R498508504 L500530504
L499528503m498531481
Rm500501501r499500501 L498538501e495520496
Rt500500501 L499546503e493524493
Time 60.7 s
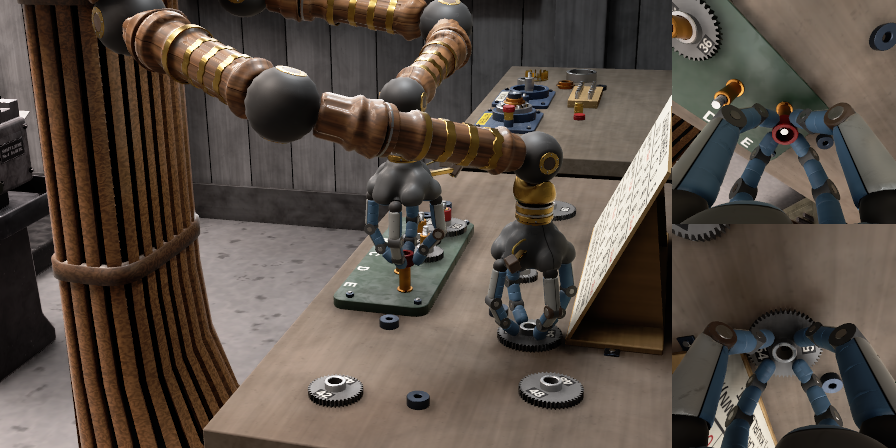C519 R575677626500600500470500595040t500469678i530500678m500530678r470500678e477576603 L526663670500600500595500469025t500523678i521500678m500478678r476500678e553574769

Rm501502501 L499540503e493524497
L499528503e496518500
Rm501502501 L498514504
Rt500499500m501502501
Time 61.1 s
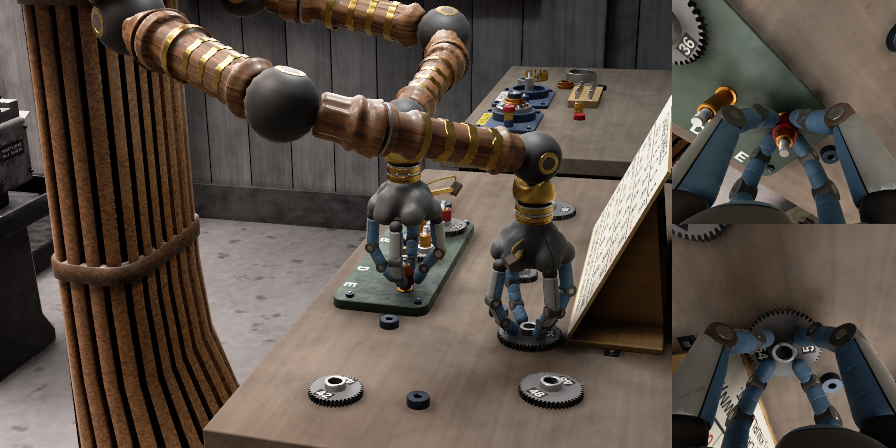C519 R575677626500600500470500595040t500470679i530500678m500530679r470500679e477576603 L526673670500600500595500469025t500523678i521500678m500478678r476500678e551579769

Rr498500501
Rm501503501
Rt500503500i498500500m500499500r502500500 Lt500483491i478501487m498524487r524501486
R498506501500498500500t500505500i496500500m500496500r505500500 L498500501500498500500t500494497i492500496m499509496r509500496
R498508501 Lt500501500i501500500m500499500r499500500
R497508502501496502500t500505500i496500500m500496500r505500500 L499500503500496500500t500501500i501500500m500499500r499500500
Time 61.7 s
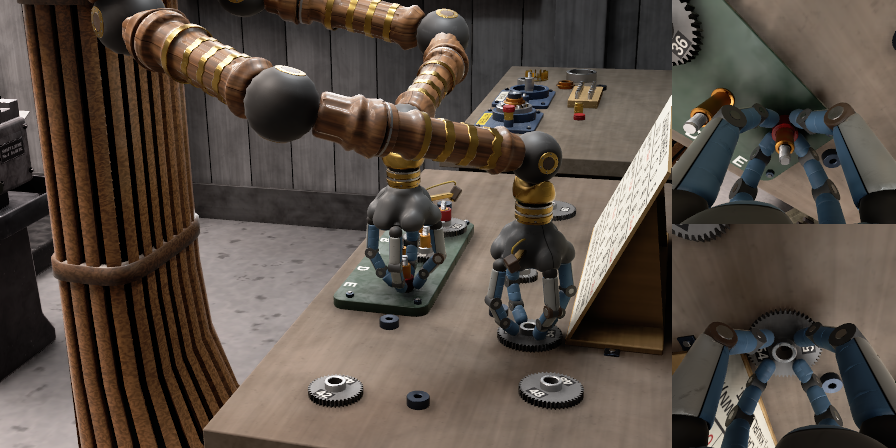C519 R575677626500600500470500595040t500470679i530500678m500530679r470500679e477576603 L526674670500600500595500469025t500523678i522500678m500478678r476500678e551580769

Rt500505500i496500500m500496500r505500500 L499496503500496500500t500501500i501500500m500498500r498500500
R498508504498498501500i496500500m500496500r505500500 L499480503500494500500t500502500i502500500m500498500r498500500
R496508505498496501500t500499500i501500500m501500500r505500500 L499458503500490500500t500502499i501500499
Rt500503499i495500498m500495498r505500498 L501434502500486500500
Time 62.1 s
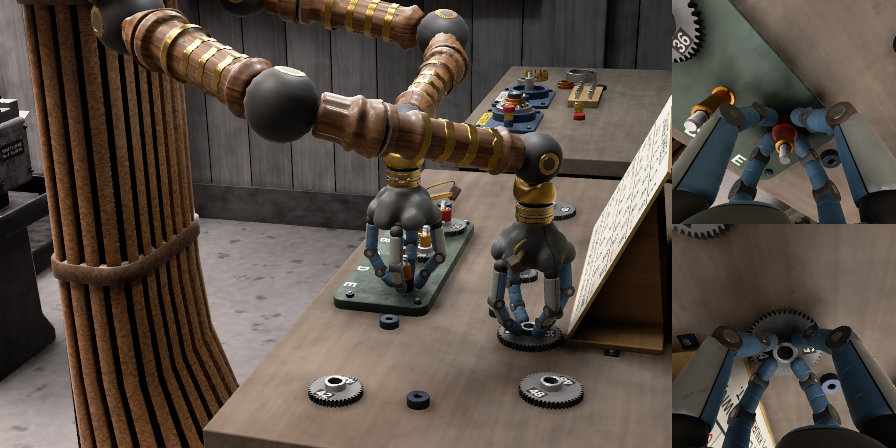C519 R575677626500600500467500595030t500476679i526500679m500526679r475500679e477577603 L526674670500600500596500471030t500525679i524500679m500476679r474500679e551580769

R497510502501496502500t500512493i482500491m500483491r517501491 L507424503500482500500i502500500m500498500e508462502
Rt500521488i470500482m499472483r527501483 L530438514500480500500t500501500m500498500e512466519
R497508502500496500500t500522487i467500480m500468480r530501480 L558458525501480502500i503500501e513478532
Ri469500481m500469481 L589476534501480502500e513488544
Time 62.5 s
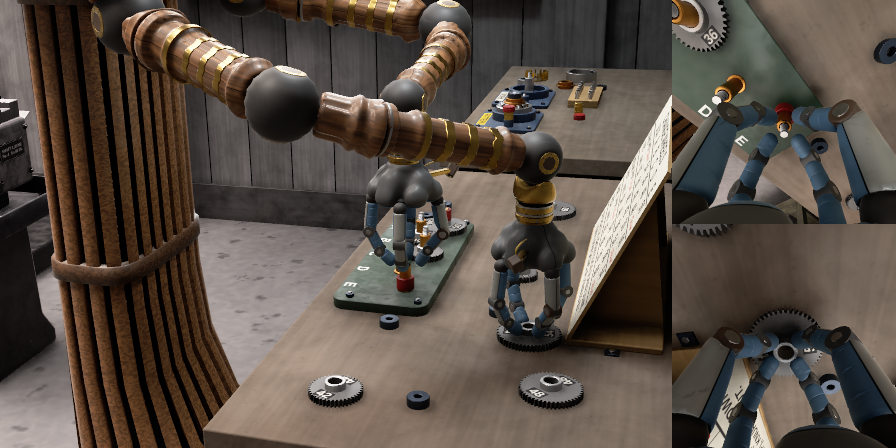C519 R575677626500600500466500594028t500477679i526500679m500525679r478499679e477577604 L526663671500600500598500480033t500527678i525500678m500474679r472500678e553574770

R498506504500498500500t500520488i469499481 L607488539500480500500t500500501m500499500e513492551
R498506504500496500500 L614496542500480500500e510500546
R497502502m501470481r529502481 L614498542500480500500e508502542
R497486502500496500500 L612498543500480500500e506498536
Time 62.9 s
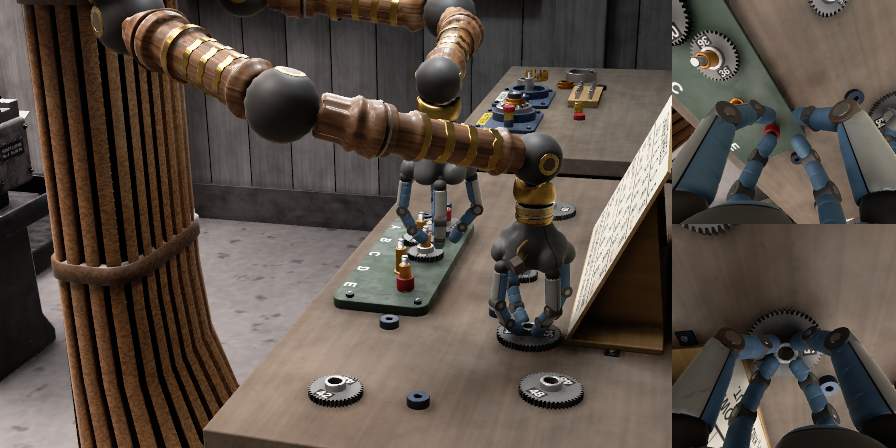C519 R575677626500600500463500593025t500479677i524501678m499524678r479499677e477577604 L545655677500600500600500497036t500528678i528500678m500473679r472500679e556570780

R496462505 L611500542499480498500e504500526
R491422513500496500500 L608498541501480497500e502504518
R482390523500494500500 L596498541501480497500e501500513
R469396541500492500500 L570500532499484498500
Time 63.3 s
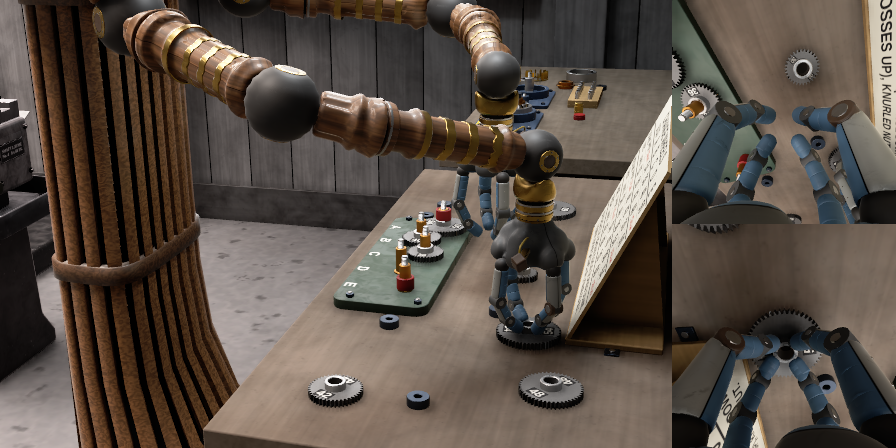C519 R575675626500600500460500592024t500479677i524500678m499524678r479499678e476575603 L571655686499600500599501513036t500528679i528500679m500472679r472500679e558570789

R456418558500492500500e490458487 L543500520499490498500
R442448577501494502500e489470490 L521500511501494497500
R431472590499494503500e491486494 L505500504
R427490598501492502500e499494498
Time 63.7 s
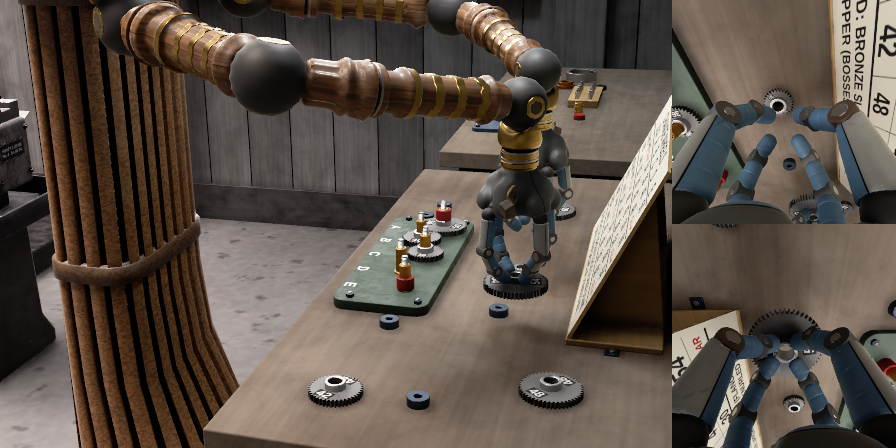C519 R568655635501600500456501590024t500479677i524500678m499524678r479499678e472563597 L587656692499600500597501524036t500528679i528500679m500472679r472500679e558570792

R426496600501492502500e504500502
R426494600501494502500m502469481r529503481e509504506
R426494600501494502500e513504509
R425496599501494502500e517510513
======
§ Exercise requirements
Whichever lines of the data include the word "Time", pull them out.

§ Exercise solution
Time 60.7 s
Time 61.1 s
Time 61.7 s
Time 62.1 s
Time 62.5 s
Time 62.9 s
Time 63.3 s
Time 63.7 s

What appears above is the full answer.